关键词 > Python代写

Big Data Analytics using Spark

发布时间:2021-10-06

Hello, dear friend, you can consult us at any time if you have any questions, add WeChat: daixieit


Big Data Analytics using Spark

Course Overview


Welcome to Big Data Analytics using Spark! This course teaches you how to perform statistical analysis of very large datasets that do not fit on a single computer. You will learn some of the most popular tools for performing this type of analysis: apache spark, XGBoost and TensorFlow. You will learn how to use these tools through Jupyter Notebooks and experience the power of combining narrative, code and graphics to create convincing analytical documents.


Instructor

Yoav Freund, Professor of Electrical and Computer Engineering, UC San Diego


Teaching Assistants

Litao Qiao, Graduate Student, CSE, UC San Diego


Prerequisites

The most important prerequisites for this course are:

● The ability to program in Python and to use Jupyter notebooks. This can be obtained by taking the course DSE 200x, Python for Data Science.
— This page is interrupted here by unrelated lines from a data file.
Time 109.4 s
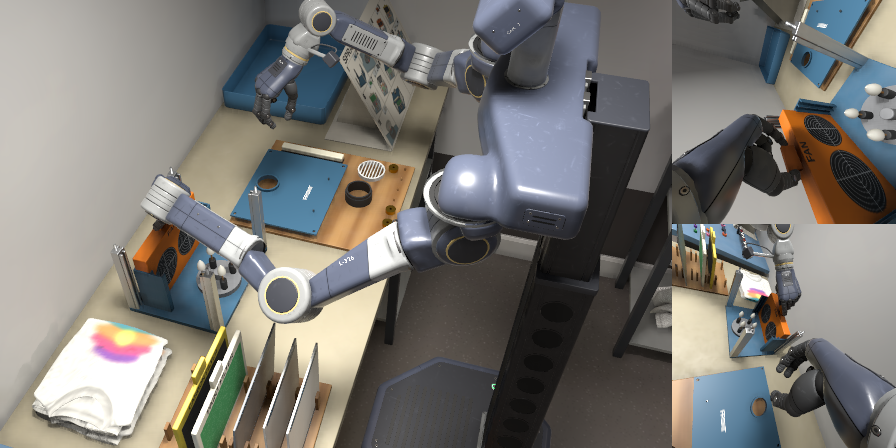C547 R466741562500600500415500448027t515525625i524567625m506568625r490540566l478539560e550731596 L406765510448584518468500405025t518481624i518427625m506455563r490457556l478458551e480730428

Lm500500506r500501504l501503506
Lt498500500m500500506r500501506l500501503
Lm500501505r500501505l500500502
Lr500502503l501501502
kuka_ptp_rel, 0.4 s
● Probability and statistics. This can be obtained by taking the course DSE 210X, Probability and Statistics using Python.

● Machine Learning: This can be obtained by taking the course DSE 220X, Machine learning Fundamentals.


Learning objectives

This course has two main goals: The first is an introduction to using large scale data analysis frameworks (Spark, XGBoost and TensorFlow). This includes the underlying computer architecture and the programming abstractions. The second is to combine methods from statistics and machine learning to perform large scale analysis, identify statistically significant pattern and visualize statistical summaries.


Course Outline

This is a ten-week course.


Topics

● Memory Hierarchy, latency vs. throughput.

● Spark Basics

● Dataframes and SQL

● PCA and weather analysis

● K-means and intrinsic dimensions

● Decision trees, boosting, and random forests

● Neural Networks and TensorFlow


Python notebooks

Jupyter notebooks are the foundation of this course. Most of the videos are overviews of a notebook. It is recommended that you follow along in the notebook while observing the video. The notebooks contain explanations, code and figures, as well as interactive widgets and pointers to additional material. It is recommended that questions to the forum refer to locations in the notebooks.


Discussion forums

Discussion forums provide an opportunity for learners to discuss course materials with each other and with course staff.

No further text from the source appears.